Mosweu I, Moss-Morris R, Dennison L, Chalder T, McCrone P
King's Health Economics, Institute of Psychiatry, Psychology & Neuroscience, King's College London, Box 024, The David Goldberg Centre, De Crespigny Park, Denmark Hill, London, SE5 8AF, UK.
Department of Psychology, Institute of Psychiatry Psychology & Neuroscience, King's College London, London, UK.
Health Econ Rev. 2017 Oct 10;7(1):36. doi: 10.1186/s13561-017-0172-4.
Cognitive Behavioural Therapy (CBT) reduces distress in multiple sclerosis, and helps manage adjustment, but cost-effectiveness evidence is lacking.

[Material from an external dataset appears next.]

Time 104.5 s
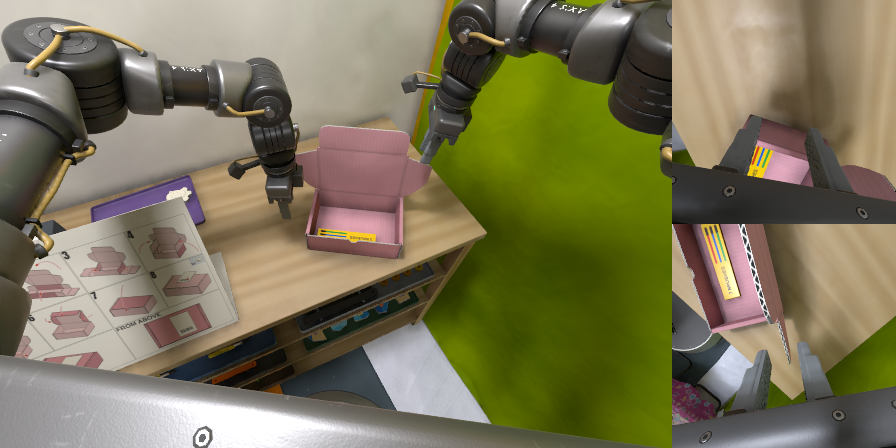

An economic evaluation was conducted within a multi-centre trial. 94 patients were randomised to either eight sessions of nurse-led CBT or supportive listening (SL). Costs were calculated from the health, social and indirect care perspectives, and combined with additional quality-adjusted life years (QALY) or improvement on the GHQ-12 score, to explore cost-effectiveness at 12 months.
CBT had higher mean health costs (£1610, 95% CI, -£187 to 3771) and slightly better QALYs (0.0053, 95% CI, -0.059 to 0.103) compared to SL but these differences were not statistically significant. This yielded £301,509 per QALY improvement, indicating that CBT is not cost-effective according to established UK NHS thresholds. The extra cost per patient improvement on the GHQ-12 scale was £821 from the same perspective. Using a £20,000, threshold, CBT in this format has a 9% probability of being cost effective. Although subgroup analysis of patients with clinical levels of distress at baseline showed an improvement in the position of CBT compared to SL, CBT was still not cost-effective.
Nurse delivered CBT is more effective in reducing distress among MS patients compared to SL, but is highly unlikely to be cost-effective using a preference-based measure of health (EQ-5D). Results from a disease-specific measure (GHQ-12) produced comparatively lower Incremental Cost-Effectiveness Ratios, but there is currently no acceptable willingness-to-pay threshold for this measure to guide decision-making.
认知行为疗法(CBT)可减轻多发性硬化症患者的痛苦,并有助于应对适应问题,但缺乏成本效益方面的证据。
在一项多中心试验中进行了经济评估。94名患者被随机分为接受八节由护士主导的CBT治疗或支持性倾听(SL)。从健康、社会和间接护理角度计算成本,并与额外的质量调整生命年(QALY)或GHQ-12评分的改善情况相结合,以探讨12个月时的成本效益。
与SL相比,CBT的平均健康成本更高(1610英镑,95%置信区间,-187至3771英镑),QALY略好(0.0053,95%置信区间,-0.059至0.103),但这些差异无统计学意义。这意味着每改善一个QALY的成本为301,509英镑,表明根据英国国家医疗服务体系(NHS)既定的阈值,CBT不具有成本效益。从相同角度来看,在GHQ-12量表上每位患者改善的额外成本为821英镑。使用20,000英镑的阈值,这种形式的CBT具有9%的成本效益概率。尽管对基线时处于临床痛苦水平的患者进行亚组分析显示,与SL相比CBT的情况有所改善,但CBT仍然不具有成本效益。
与SL相比,护士提供的CBT在减轻MS患者的痛苦方面更有效,但使用基于偏好的健康衡量指标(EQ-5D)时极不可能具有成本效益。特定疾病衡量指标(GHQ-12)的结果产生的增量成本效益比相对较低,但目前该指标尚无可接受的支付意愿阈值来指导决策。